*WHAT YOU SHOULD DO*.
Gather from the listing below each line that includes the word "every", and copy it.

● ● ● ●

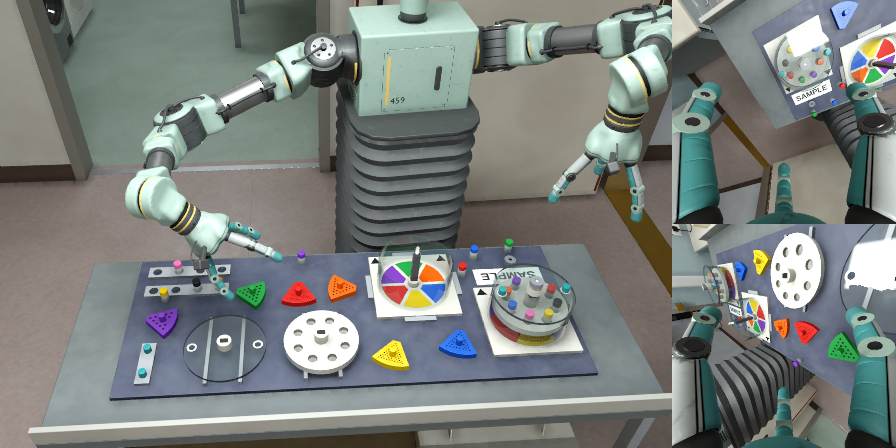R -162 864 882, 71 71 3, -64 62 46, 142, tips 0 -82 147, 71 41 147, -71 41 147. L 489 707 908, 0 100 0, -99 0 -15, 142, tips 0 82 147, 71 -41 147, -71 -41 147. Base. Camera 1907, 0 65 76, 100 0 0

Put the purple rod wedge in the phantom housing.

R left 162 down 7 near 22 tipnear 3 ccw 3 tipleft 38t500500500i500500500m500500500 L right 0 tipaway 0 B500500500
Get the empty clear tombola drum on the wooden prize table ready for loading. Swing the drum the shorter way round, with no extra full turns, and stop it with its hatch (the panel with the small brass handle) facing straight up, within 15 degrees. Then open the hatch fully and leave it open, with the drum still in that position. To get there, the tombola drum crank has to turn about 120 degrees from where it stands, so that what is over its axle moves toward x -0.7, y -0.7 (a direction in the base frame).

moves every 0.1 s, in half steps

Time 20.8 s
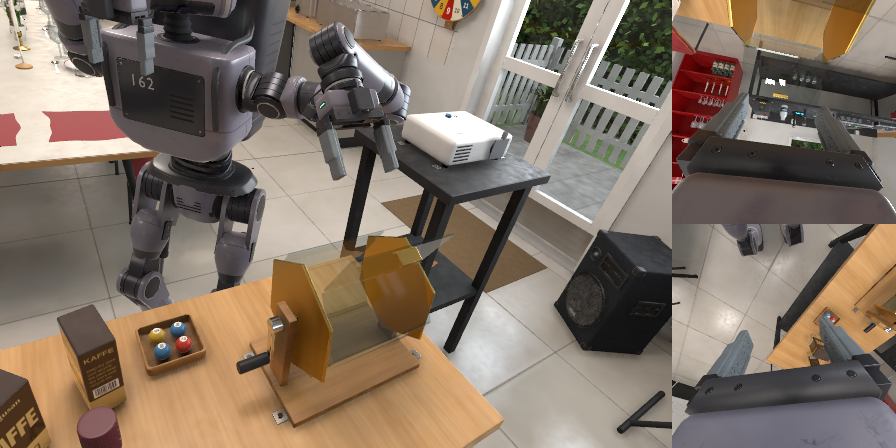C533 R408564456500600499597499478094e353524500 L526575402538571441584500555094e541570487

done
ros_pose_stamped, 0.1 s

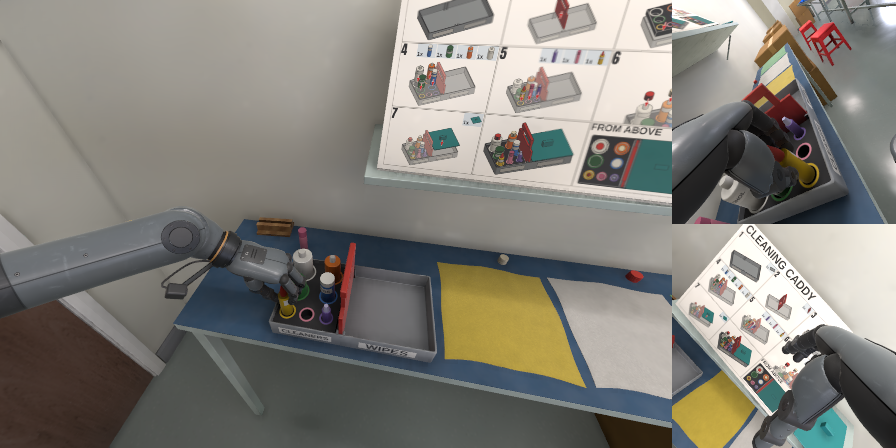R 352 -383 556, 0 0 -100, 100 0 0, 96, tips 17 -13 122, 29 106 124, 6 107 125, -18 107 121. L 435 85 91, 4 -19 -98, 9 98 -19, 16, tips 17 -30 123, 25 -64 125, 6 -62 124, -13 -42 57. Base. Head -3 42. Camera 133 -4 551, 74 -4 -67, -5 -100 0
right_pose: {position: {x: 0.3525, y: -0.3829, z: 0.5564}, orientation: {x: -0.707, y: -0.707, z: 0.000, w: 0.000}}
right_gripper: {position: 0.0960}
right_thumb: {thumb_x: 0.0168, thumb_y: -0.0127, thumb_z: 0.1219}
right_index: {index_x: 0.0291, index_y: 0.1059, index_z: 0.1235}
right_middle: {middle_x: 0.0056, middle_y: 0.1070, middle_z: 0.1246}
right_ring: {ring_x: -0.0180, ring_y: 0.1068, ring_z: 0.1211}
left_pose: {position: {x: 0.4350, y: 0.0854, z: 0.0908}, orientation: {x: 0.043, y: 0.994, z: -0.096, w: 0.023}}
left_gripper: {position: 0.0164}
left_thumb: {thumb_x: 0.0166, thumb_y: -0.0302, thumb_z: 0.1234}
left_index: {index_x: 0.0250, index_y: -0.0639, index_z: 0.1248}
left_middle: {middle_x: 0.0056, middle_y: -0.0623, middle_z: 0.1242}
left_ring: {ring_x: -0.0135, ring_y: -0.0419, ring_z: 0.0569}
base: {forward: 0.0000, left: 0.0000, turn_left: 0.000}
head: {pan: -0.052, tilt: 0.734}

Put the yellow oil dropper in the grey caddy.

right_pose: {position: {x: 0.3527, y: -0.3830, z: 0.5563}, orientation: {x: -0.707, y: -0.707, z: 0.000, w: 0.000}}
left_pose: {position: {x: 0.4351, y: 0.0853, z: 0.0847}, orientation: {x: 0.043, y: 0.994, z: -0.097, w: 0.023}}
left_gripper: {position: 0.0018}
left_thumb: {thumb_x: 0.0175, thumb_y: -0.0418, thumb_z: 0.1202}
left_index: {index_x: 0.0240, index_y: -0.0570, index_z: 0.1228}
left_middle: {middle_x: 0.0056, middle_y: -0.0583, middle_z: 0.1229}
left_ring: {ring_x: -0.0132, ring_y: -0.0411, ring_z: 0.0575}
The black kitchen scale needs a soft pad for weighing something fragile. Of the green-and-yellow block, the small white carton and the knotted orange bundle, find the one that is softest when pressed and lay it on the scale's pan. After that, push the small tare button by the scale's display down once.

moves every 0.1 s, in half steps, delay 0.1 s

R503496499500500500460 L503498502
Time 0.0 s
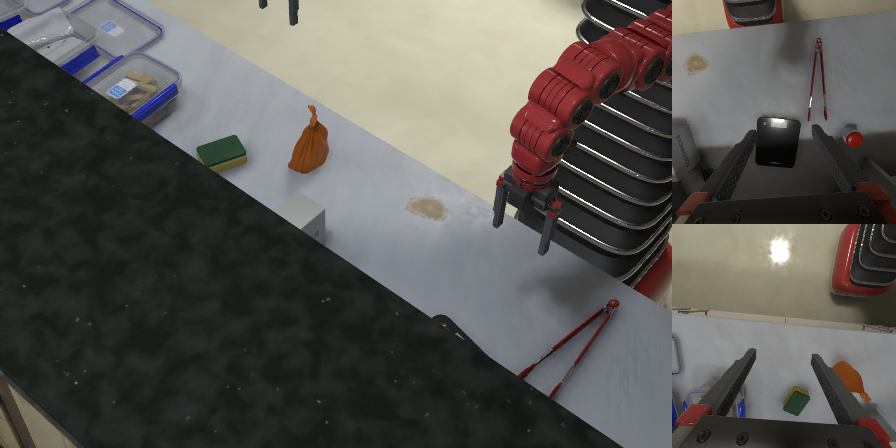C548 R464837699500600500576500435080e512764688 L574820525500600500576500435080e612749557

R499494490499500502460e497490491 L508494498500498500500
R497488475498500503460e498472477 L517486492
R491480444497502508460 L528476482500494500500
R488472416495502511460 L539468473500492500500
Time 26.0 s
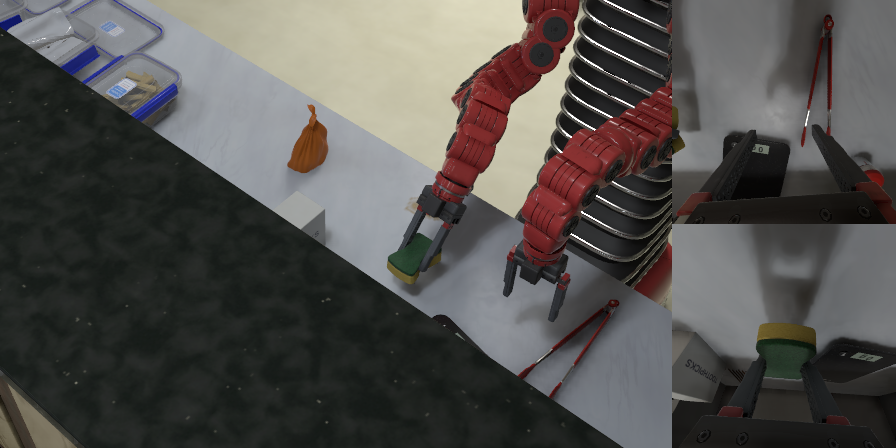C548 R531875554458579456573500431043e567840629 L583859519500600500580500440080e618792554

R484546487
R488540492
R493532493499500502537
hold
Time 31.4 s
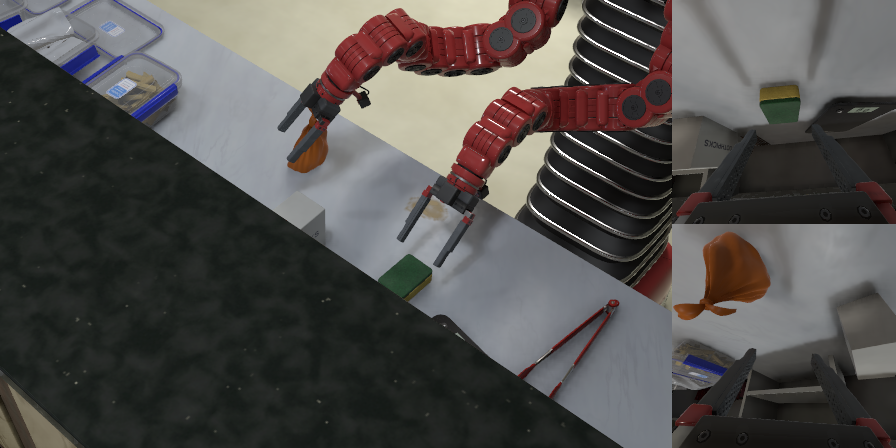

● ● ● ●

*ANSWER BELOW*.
moves every 0.1 s, in half steps
moves every 0.1 s, in half steps, delay 0.1 s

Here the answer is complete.